U.S. citizens and workers can also sue Russia for financial damages or seek material compensation for casualties “caused by terrorist acts.” Russian citizens entering the U.S. also face higher restrictions.
Kiev and the West have repeatedly accused Russia of war crimes in Ukraine and stepped up investigative efforts.
However, Moscow has repeatedly denied committing war crimes or targeting civilians in Ukraine, insisting it was a campaign of “demilitarization, de-fascismization”.
On Sept. 5, President Biden answered “no” when asked by a reporter if he supported a proposal to pass a bill that would designate Russia a “state sponsor of terrorism.”
The White House explained that this was “not the most effective and powerful way to hold Russia accountable.”
Kremlin Dmitry Peskov later expressed much appreciated Mr. Biden.
In August, Alexander Darchiyev, head of the Russian Foreign Ministry’s North American Department, warned that if the U.S. passes the bill, it will cross a line of no return, even leading to a severing of ties.
Kiev backed an international committee’s conclusion that Russia should be considered a “state sponsor of terrorism,” calling for an expansion of sanctions against Moscow.
Chief of Staff to the President Ukraine Andriy Yermak on September 29 praised the current sanctions, but said they did not have a decisive impact. “Money is like water, always looking for ways to flow.
The West needs to sharply increase sanctions,” he said, calling for the introduction of sanctions.
Russia as a “state sponsor of terrorism”.
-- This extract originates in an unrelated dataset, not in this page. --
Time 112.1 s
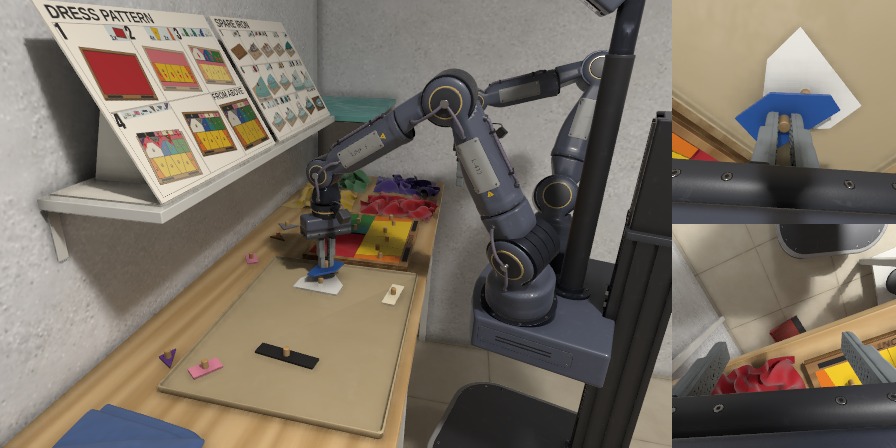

Earlier, an international committee on sanctions made up of lawyers, diplomats and economists issued a report arguing that Russia should be considered a “state sponsor of terrorism”, as defined legally in US and Canadian law. Among the committee members was Michael McFaul, a former U.S. ambassador to Russia.
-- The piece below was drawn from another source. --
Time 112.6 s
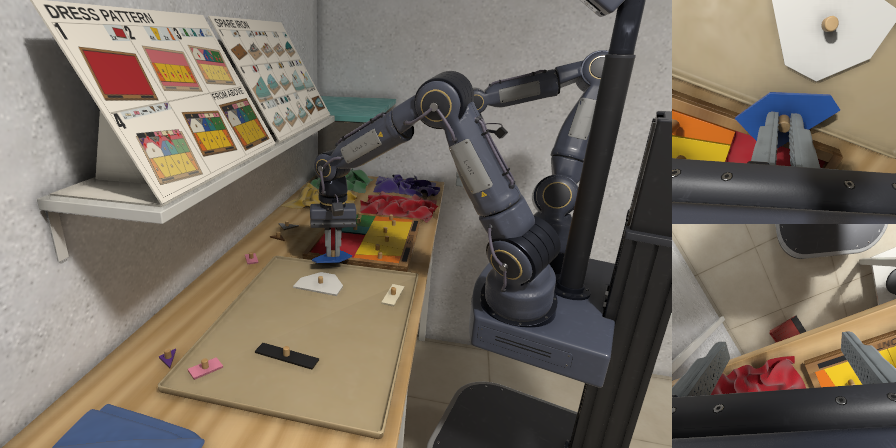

“The nature of terrorism can be summed up as premeditated politically motivated violence, aimed against non-combative targets,” the report reads.
According to the report, the horrific events in Ukraine “were not the outbursts of rogue elements in the Russian armed forces but were designed and carried out with the specific purpose of terrorizing the Ukrainian people.”
However, committee members acknowledged that labeling Russia a “state sponsor of terrorism” could backfire, risking destroying a grain export agreement with Ukraine via the Black Sea.
Russia has not yet commented on the report.